Date Published: June 5, 2019
Publisher: Public Library of Science
Author(s): Guangjun Wang, Shuyong Jia, Hongyan Li, Xiaojing Song, Weibo Zhang, Yih-Kuen Jan.
Our previous study employed the classic laser Doppler flux (LDF) to explore the complexity of local blood flow signals and their relationship with heart rate variability (HRV). However, microcirculation blood flow is composed of different velocity components. To investigate the complexity of local speed-resolved perfusion and HRV following stimulation with different temperatures in healthy subjects, multiscale entropy (MSE) and multiscale fuzzy entropy (MFE) were used to measure the complexity of local speed-resolved perfusion signals. MSE was also used to evaluate the complexity of HRV. The results indicated that thermal stimulation increased all components of local speed-resolved perfusion and that stimulation with different temperatures resulted in different changes in the complexity area index. However, the same stimulation had no effect on the MSE of HRV. Further research showed that 44°C thermal stimulation resulted in a weak correlation between the composite speed-resolved perfusion and the HRV complexity. The current study provides a new approach for studying the relationship between speed-resolved perfusion signals and cardiac function.

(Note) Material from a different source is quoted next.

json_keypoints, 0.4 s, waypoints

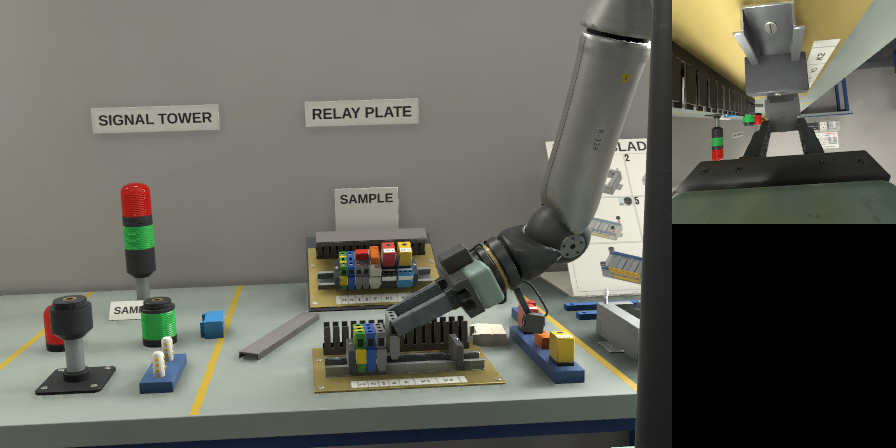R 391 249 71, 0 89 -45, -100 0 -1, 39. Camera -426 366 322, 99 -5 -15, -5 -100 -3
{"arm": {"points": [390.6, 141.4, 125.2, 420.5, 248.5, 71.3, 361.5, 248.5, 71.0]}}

There is increasing evidence that microcirculation can be used to evaluate vascular disorders at the systemic level[1, 2], and there is a close relationship between cardiac and vessel functions[3, 4]. In general, the functional status of vessels can be assessed by laser Doppler flowmetry (LDF). However, it is difficult to differentiate between different vascular compartments using the classical LDF approach. Recently, a multiparameter model based on the Monte Carlo algorithm has provided the possibility of further distinguishing the different velocity components in microcirculation perfusion[5–8]. This new method may provide further insight into evaluating vascular dysfunction at the systemic level[9, 10].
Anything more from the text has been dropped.